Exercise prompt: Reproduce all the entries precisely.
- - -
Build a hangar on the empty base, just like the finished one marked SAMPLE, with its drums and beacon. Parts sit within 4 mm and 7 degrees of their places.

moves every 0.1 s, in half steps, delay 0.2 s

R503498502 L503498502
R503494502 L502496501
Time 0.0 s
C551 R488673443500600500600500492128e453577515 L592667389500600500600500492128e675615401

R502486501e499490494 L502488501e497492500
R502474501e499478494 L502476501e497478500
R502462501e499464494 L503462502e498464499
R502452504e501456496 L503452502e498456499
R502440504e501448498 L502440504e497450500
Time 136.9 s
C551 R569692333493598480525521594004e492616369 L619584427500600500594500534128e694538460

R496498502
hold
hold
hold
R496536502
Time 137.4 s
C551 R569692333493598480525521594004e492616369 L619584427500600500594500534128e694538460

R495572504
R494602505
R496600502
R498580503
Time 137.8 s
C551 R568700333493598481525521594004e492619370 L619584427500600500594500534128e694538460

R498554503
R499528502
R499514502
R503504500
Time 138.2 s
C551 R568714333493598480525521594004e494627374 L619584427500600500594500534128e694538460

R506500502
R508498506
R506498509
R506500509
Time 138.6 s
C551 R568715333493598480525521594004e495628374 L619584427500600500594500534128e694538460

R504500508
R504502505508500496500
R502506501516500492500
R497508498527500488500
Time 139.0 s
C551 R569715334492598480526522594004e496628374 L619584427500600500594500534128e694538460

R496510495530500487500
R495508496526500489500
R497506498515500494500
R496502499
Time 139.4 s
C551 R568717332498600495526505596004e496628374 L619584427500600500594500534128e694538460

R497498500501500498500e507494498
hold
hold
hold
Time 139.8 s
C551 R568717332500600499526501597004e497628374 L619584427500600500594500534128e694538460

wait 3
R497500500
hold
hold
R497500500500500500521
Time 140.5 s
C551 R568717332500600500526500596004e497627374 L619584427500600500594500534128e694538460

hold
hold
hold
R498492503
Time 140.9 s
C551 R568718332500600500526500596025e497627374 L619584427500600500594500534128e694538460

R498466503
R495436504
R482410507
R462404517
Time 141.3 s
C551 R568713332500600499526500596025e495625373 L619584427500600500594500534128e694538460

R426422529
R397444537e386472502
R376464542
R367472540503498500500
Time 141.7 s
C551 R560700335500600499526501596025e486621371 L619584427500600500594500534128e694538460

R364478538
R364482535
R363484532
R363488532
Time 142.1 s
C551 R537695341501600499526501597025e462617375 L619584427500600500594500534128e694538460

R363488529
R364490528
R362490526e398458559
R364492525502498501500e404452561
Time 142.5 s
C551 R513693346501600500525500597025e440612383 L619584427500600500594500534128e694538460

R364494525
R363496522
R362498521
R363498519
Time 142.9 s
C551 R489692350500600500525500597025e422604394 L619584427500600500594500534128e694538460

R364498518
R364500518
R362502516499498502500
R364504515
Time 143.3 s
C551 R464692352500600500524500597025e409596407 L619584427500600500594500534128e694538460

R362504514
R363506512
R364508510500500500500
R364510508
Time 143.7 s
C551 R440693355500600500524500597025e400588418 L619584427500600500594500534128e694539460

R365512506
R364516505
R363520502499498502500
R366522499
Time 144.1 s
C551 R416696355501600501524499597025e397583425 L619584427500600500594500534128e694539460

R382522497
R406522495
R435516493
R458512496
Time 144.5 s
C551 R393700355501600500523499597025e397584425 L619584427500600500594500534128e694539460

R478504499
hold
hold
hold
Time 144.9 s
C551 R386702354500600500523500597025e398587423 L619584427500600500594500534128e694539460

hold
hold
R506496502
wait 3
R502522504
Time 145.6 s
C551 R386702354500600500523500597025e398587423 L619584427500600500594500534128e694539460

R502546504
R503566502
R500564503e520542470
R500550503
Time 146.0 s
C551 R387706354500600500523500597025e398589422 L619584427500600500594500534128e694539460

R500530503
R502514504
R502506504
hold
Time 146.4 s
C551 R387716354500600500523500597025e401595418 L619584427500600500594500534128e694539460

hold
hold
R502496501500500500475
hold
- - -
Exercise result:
Build a hangar on the empty base, just like the finished one marked SAMPLE, with its drums and beacon. Parts sit within 4 mm and 7 degrees of their places.

moves every 0.1 s, in half steps, delay 0.2 s

R503498502 L503498502
R503494502 L502496501
Time 0.0 s
C551 R488673443500600500600500492128e453577515 L592667389500600500600500492128e675615401

R502486501e499490494 L502488501e497492500
R502474501e499478494 L502476501e497478500
R502462501e499464494 L503462502e498464499
R502452504e501456496 L503452502e498456499
R502440504e501448498 L502440504e497450500
Time 136.9 s
C551 R569692333493598480525521594004e492616369 L619584427500600500594500534128e694538460

R496498502
hold
hold
hold
R496536502
Time 137.4 s
C551 R569692333493598480525521594004e492616369 L619584427500600500594500534128e694538460

R495572504
R494602505
R496600502
R498580503
Time 137.8 s
C551 R568700333493598481525521594004e492619370 L619584427500600500594500534128e694538460

R498554503
R499528502
R499514502
R503504500
Time 138.2 s
C551 R568714333493598480525521594004e494627374 L619584427500600500594500534128e694538460

R506500502
R508498506
R506498509
R506500509
Time 138.6 s
C551 R568715333493598480525521594004e495628374 L619584427500600500594500534128e694538460

R504500508
R504502505508500496500
R502506501516500492500
R497508498527500488500
Time 139.0 s
C551 R569715334492598480526522594004e496628374 L619584427500600500594500534128e694538460

R496510495530500487500
R495508496526500489500
R497506498515500494500
R496502499
Time 139.4 s
C551 R568717332498600495526505596004e496628374 L619584427500600500594500534128e694538460

R497498500501500498500e507494498
hold
hold
hold
Time 139.8 s
C551 R568717332500600499526501597004e497628374 L619584427500600500594500534128e694538460

wait 3
R497500500
hold
hold
R497500500500500500521
Time 140.5 s
C551 R568717332500600500526500596004e497627374 L619584427500600500594500534128e694538460

hold
hold
hold
R498492503
Time 140.9 s
C551 R568718332500600500526500596025e497627374 L619584427500600500594500534128e694538460

R498466503
R495436504
R482410507
R462404517
Time 141.3 s
C551 R568713332500600499526500596025e495625373 L619584427500600500594500534128e694538460

R426422529
R397444537e386472502
R376464542
R367472540503498500500
Time 141.7 s
C551 R560700335500600499526501596025e486621371 L619584427500600500594500534128e694538460

R364478538
R364482535
R363484532
R363488532
Time 142.1 s
C551 R537695341501600499526501597025e462617375 L619584427500600500594500534128e694538460

R363488529
R364490528
R362490526e398458559
R364492525502498501500e404452561
Time 142.5 s
C551 R513693346501600500525500597025e440612383 L619584427500600500594500534128e694538460

R364494525
R363496522
R362498521
R363498519
Time 142.9 s
C551 R489692350500600500525500597025e422604394 L619584427500600500594500534128e694538460

R364498518
R364500518
R362502516499498502500
R364504515
Time 143.3 s
C551 R464692352500600500524500597025e409596407 L619584427500600500594500534128e694538460

R362504514
R363506512
R364508510500500500500
R364510508
Time 143.7 s
C551 R440693355500600500524500597025e400588418 L619584427500600500594500534128e694539460

R365512506
R364516505
R363520502499498502500
R366522499
Time 144.1 s
C551 R416696355501600501524499597025e397583425 L619584427500600500594500534128e694539460

R382522497
R406522495
R435516493
R458512496
Time 144.5 s
C551 R393700355501600500523499597025e397584425 L619584427500600500594500534128e694539460

R478504499
hold
hold
hold
Time 144.9 s
C551 R386702354500600500523500597025e398587423 L619584427500600500594500534128e694539460

hold
hold
R506496502
wait 3
R502522504
Time 145.6 s
C551 R386702354500600500523500597025e398587423 L619584427500600500594500534128e694539460

R502546504
R503566502
R500564503e520542470
R500550503
Time 146.0 s
C551 R387706354500600500523500597025e398589422 L619584427500600500594500534128e694539460

R500530503
R502514504
R502506504
hold
Time 146.4 s
C551 R387716354500600500523500597025e401595418 L619584427500600500594500534128e694539460

hold
hold
R502496501500500500475
hold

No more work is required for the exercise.